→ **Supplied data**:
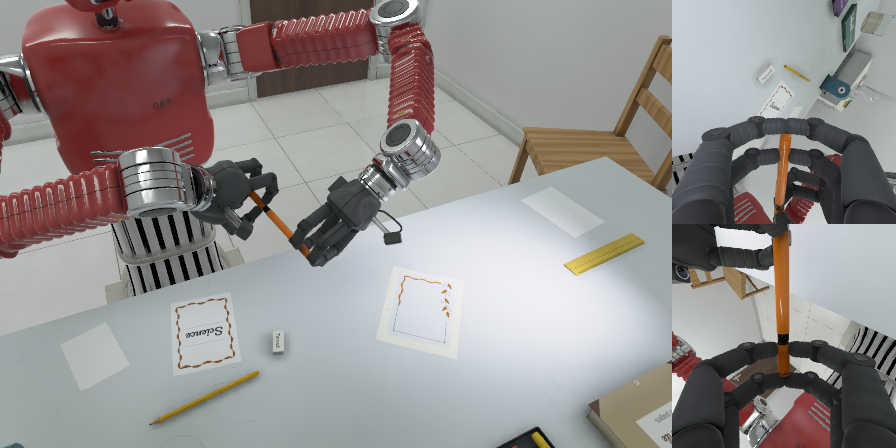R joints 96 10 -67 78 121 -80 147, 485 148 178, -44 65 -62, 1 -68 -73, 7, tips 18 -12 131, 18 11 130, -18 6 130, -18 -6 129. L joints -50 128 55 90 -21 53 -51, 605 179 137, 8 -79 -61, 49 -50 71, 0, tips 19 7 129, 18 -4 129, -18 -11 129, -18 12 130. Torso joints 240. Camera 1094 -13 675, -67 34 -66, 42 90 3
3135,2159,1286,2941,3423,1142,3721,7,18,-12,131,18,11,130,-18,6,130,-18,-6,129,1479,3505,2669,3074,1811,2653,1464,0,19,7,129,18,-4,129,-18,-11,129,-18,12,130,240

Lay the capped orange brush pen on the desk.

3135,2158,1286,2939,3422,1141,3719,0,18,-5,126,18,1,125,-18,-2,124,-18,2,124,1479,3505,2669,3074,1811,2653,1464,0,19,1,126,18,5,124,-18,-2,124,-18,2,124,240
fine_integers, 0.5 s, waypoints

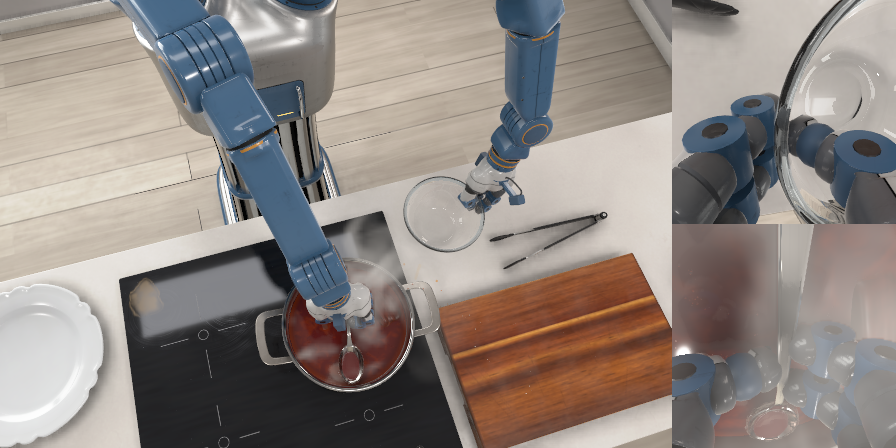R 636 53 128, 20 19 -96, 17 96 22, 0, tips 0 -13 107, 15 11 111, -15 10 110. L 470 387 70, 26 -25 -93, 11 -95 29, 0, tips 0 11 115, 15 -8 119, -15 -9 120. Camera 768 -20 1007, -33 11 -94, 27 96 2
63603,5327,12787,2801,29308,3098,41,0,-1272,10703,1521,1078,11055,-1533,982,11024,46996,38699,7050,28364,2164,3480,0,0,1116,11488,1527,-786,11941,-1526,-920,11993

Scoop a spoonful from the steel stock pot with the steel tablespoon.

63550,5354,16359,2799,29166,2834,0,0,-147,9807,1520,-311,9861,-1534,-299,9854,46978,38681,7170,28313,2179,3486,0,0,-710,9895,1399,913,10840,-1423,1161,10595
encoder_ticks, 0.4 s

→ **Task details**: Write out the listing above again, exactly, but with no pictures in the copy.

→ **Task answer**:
R joints 96 10 -67 78 121 -80 147, 485 148 178, -44 65 -62, 1 -68 -73, 7, tips 18 -12 131, 18 11 130, -18 6 130, -18 -6 129. L joints -50 128 55 90 -21 53 -51, 605 179 137, 8 -79 -61, 49 -50 71, 0, tips 19 7 129, 18 -4 129, -18 -11 129, -18 12 130. Torso joints 240. Camera 1094 -13 675, -67 34 -66, 42 90 3
3135,2159,1286,2941,3423,1142,3721,7,18,-12,131,18,11,130,-18,6,130,-18,-6,129,1479,3505,2669,3074,1811,2653,1464,0,19,7,129,18,-4,129,-18,-11,129,-18,12,130,240

Lay the capped orange brush pen on the desk.

3135,2158,1286,2939,3422,1141,3719,0,18,-5,126,18,1,125,-18,-2,124,-18,2,124,1479,3505,2669,3074,1811,2653,1464,0,19,1,126,18,5,124,-18,-2,124,-18,2,124,240
fine_integers, 0.5 s, waypoints

R 636 53 128, 20 19 -96, 17 96 22, 0, tips 0 -13 107, 15 11 111, -15 10 110. L 470 387 70, 26 -25 -93, 11 -95 29, 0, tips 0 11 115, 15 -8 119, -15 -9 120. Camera 768 -20 1007, -33 11 -94, 27 96 2
63603,5327,12787,2801,29308,3098,41,0,-1272,10703,1521,1078,11055,-1533,982,11024,46996,38699,7050,28364,2164,3480,0,0,1116,11488,1527,-786,11941,-1526,-920,11993

Scoop a spoonful from the steel stock pot with the steel tablespoon.

63550,5354,16359,2799,29166,2834,0,0,-147,9807,1520,-311,9861,-1534,-299,9854,46978,38681,7170,28313,2179,3486,0,0,-710,9895,1399,913,10840,-1423,1161,10595
encoder_ticks, 0.4 s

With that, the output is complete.